東京で生まれ、池袋で育った彼は12月に行ったデビュー一周年を記念するツイキャスで「池袋」をテーマに新曲を制作することを発表した。
ミーティアでは、「池袋」をテーマとする焚吐の新曲制作に密着。数回に分けて、連載をお届けする。
第四回では、ついに楽曲が完成!!
レコーディング現場を直撃し、その様子をお伝えします!
先に言っちゃうと、新曲のタイトルは『ごった煮シティ』です!!!!!!
Interview_Arato Kuju
Text & Edit_Sotaro Yamada、Arato Kuju
Photo_Hiroyuki Dozono、Arato Kuju
某日@都内某所。
「楽曲が完成したので、レコーディングをします」
焚吐からそう連絡が入った。予定よりもかなり早いタイミングだ。
告げられた場所へ慌てて駆けつけると、案内されたのは、歓楽街から道を一本奥へ入ったところにある某スタジオ。アコギの音が良く響くと評判のスタジオらしい。
中へ入ると、いつもよりラフな姿の焚吐が笑顔で迎えてくれた。

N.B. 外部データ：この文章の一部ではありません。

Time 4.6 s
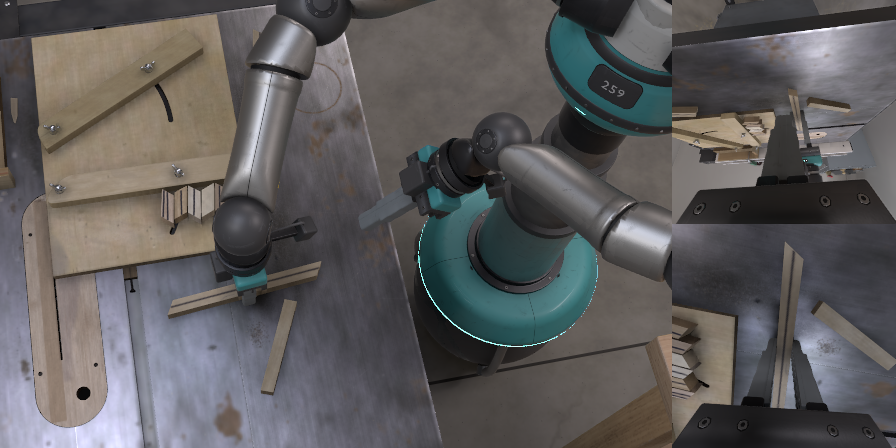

ちょうどギターの弦を張り替えていたところだそう。
「完成したんですね?」
「はい。歌詞は昨日の夜に仕上がりました。良いものができたと思います」
「……タイトル、聞いてもいいですか?」
「『ごった煮シティ』です」
「『ごった煮シティ』……、なるほど、池袋を表すストレートな言葉ですね。歌詞が気になります」
「こういう歌詞になりました」
そう言って手渡されたのがコレ。
筆者が歌詞を読み込んでいると、コントロール・ルームから「いつでも始められるよ」とエンジニアの声が。
ゆっくりと立ち上がり、深呼吸する焚吐。
「レコーディングの時は、やっぱりナーバスになりますか?」と野暮な質問を投げる筆者。
「ギターを持ってレコーディングすることはほぼないので、少し緊張しています。でも大丈夫です。行ってきます」
そう言って焚吐ブースへ入って行った。
そうして始まったレコーディング。
物静かにアコースティックギターを抱え、エンジニアとやり取りをしながらまずはバックトラックの収録を始める焚吐。
『ごった煮シティ』は三拍子と四拍子が入り交じる、やや複雑な構成の曲だ。――それでいて、構成の複雑さを感じさせずにキャッチーでメロディアスな仕上がりになっている点に彼のメロディーメーカーとしての才覚を感じる。
レコーディングブースでギターを弾く彼の手の動きに合わせて、試しに筆者も「1,2,3」「1,2,3,4」とカウントを刻んでみたのだが特にBメロからサビに移る箇所ではカウントを取るのが非常に難しかった。どのタイミングでカチッと三拍子が四拍子に切り替わっているのか、掴みづらかったのだ。
この「キャッチー」でありながら「掴みづらく」「複雑」な曲の構成にも、池袋のエッセンスが入っていることを思い知らされた。
バックトラックの収録が終わると、続けてボーカルの収録に。大きく息を吸い、ファルセットの伸びを確認するように高音を発した焚吐はまず『ごった煮シティ』を通しで一度歌った。
Pro Toolsの画面に、まさにいま楽曲が仕上がっていく様子が記録され、彼のボーカルに合わせて波形が表示される。その様子を見ていると、なんだかゾクゾクとした。まさに「楽曲に息を吹き込まれる瞬間」を目にしているという感動がある。
複数回に渡って、各フレーズをレコーディングし直した後にコーラスを付けていく。
そうして仕上がった焚吐は音源を通して、聞き直し「OKだと思います」と緊張感と、それでいてレコーディングが終わったことへの安心感を感じさせるような口調で言った。